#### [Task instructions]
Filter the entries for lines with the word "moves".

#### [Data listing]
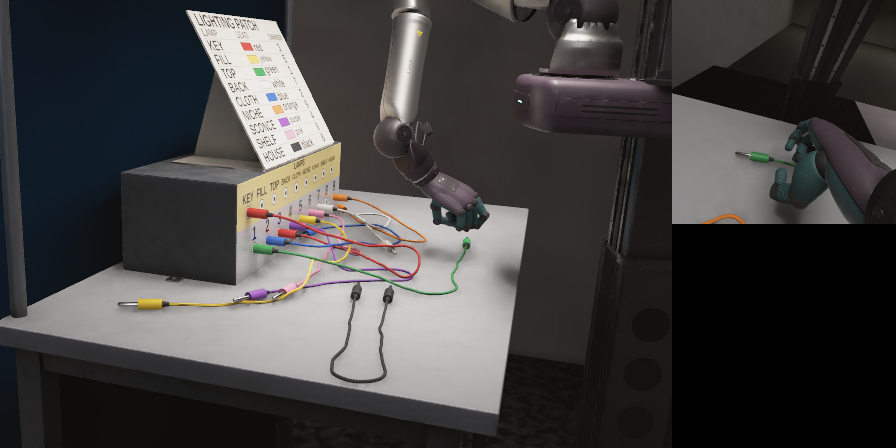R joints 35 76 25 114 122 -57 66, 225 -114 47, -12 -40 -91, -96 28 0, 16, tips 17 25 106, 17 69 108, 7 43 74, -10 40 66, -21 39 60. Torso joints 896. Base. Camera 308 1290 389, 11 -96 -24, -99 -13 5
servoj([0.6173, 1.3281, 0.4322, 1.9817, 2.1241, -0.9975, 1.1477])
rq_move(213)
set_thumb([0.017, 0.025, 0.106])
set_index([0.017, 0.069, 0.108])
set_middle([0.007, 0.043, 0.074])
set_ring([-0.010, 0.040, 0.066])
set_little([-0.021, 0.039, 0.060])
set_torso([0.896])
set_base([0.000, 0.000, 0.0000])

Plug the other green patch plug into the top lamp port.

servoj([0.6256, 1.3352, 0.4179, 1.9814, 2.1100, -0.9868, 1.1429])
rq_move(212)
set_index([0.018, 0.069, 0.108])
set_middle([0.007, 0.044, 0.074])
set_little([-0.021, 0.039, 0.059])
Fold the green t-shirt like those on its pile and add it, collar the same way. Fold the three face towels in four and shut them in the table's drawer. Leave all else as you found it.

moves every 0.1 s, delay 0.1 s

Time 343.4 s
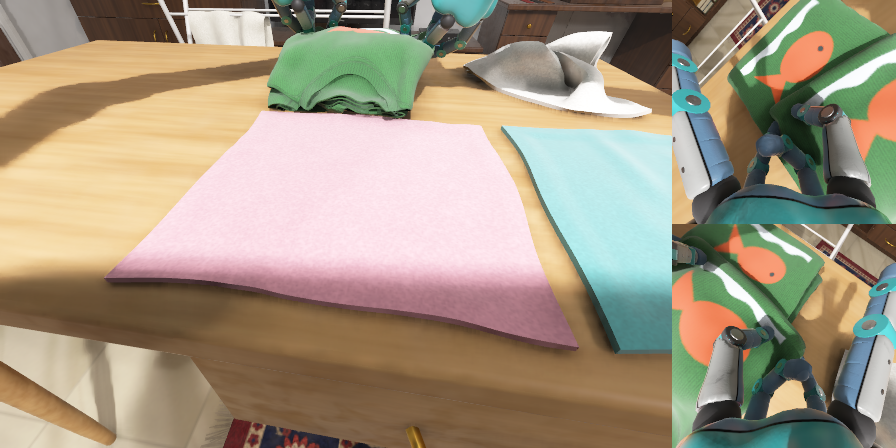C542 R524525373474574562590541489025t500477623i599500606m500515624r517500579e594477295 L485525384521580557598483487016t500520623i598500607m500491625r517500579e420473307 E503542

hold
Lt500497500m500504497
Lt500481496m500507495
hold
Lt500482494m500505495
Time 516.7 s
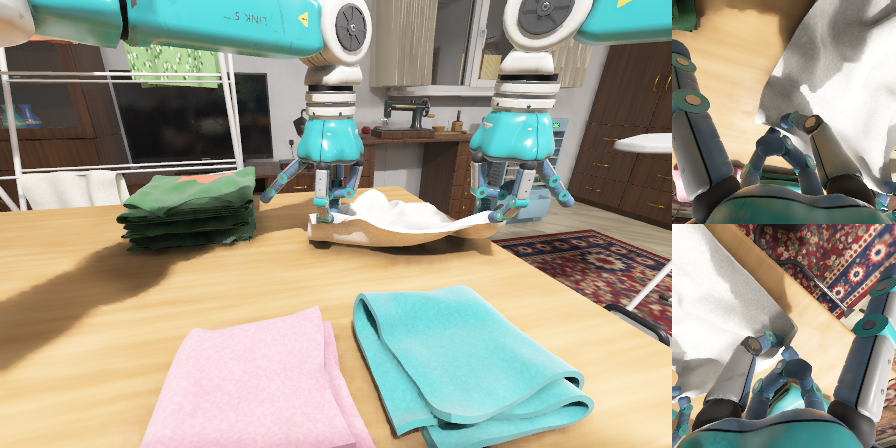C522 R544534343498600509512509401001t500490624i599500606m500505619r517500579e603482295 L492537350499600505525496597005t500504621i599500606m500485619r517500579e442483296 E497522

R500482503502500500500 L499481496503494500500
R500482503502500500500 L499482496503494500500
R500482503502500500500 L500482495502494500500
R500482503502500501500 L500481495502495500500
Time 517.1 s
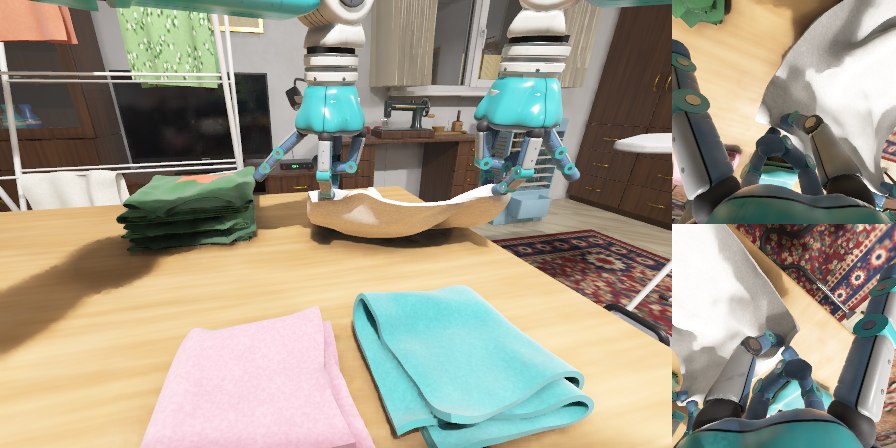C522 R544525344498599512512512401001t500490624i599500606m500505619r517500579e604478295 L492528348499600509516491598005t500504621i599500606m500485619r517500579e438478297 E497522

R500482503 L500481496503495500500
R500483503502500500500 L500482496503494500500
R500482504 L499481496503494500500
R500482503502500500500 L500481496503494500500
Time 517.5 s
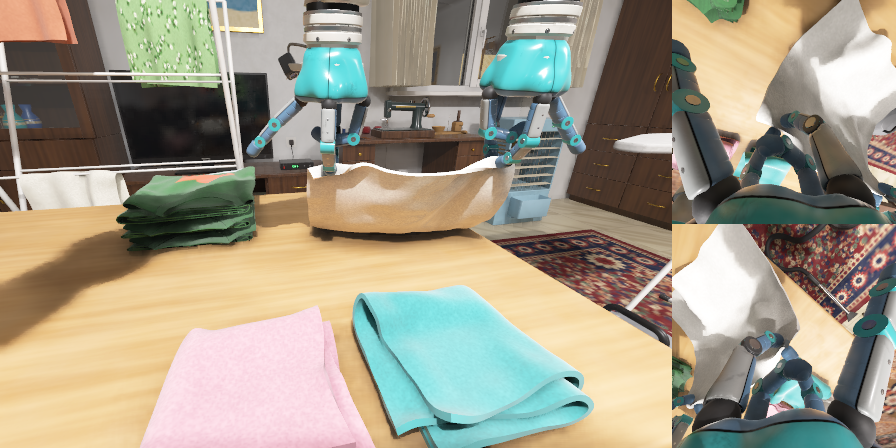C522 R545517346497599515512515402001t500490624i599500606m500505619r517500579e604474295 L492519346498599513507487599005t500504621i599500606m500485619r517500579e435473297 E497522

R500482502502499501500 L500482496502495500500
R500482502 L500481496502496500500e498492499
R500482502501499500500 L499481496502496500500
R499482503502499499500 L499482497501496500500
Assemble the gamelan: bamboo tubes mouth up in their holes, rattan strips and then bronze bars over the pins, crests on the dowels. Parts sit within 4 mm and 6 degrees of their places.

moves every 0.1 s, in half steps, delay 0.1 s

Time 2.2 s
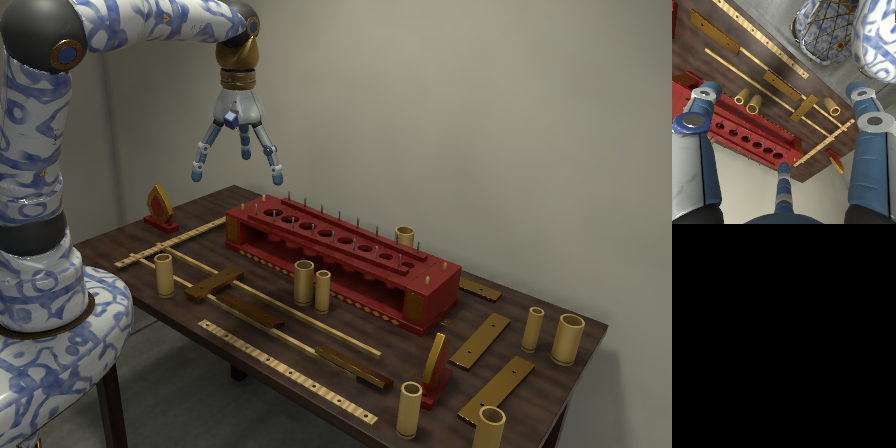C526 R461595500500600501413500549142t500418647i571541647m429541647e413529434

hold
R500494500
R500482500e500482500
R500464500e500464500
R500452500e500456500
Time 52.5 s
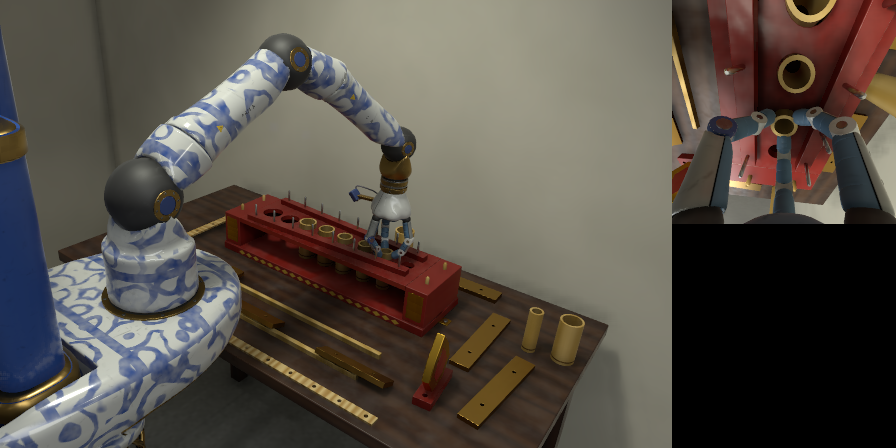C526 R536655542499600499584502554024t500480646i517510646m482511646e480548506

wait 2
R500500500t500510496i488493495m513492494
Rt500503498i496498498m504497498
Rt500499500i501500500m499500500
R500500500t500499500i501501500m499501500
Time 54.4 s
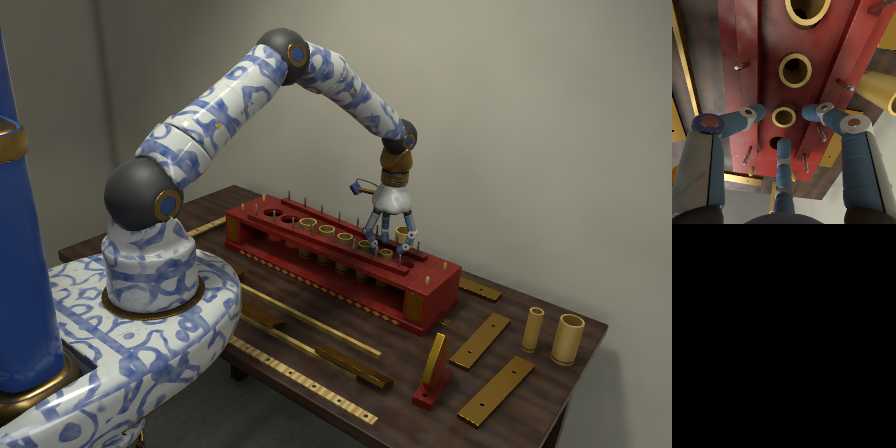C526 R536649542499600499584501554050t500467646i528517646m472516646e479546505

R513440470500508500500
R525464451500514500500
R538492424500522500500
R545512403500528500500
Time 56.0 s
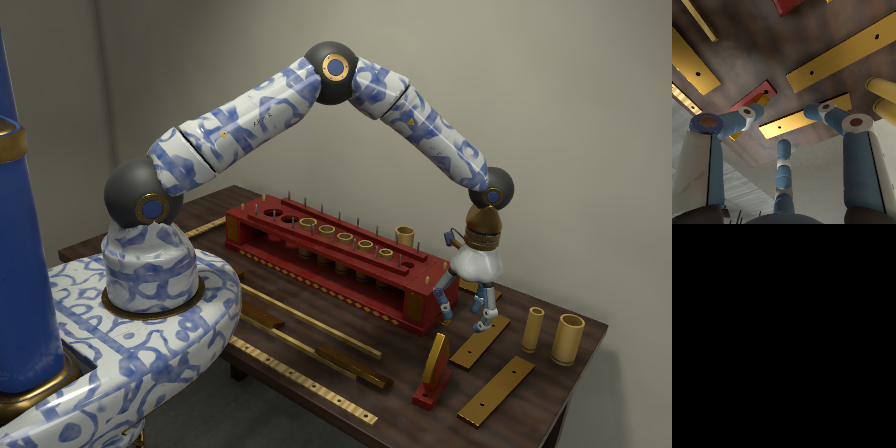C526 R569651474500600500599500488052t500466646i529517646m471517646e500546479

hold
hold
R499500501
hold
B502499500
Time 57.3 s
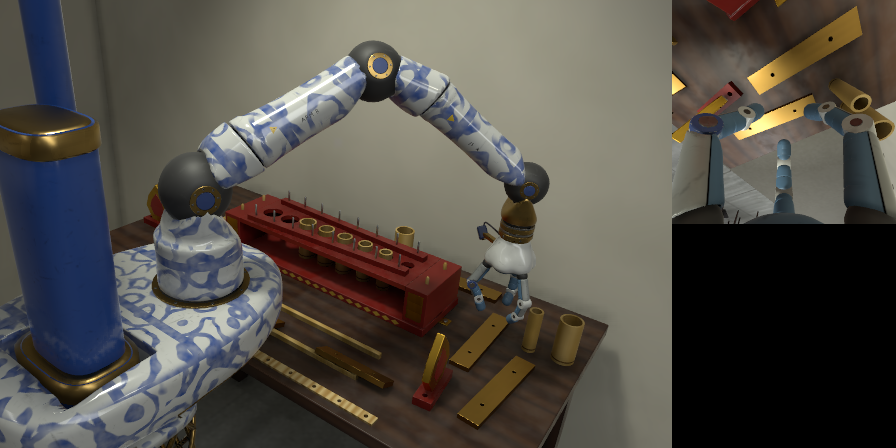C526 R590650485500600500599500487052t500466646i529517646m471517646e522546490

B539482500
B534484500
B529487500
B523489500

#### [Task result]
moves every 0.1 s, delay 0.1 s
moves every 0.1 s, in half steps, delay 0.1 s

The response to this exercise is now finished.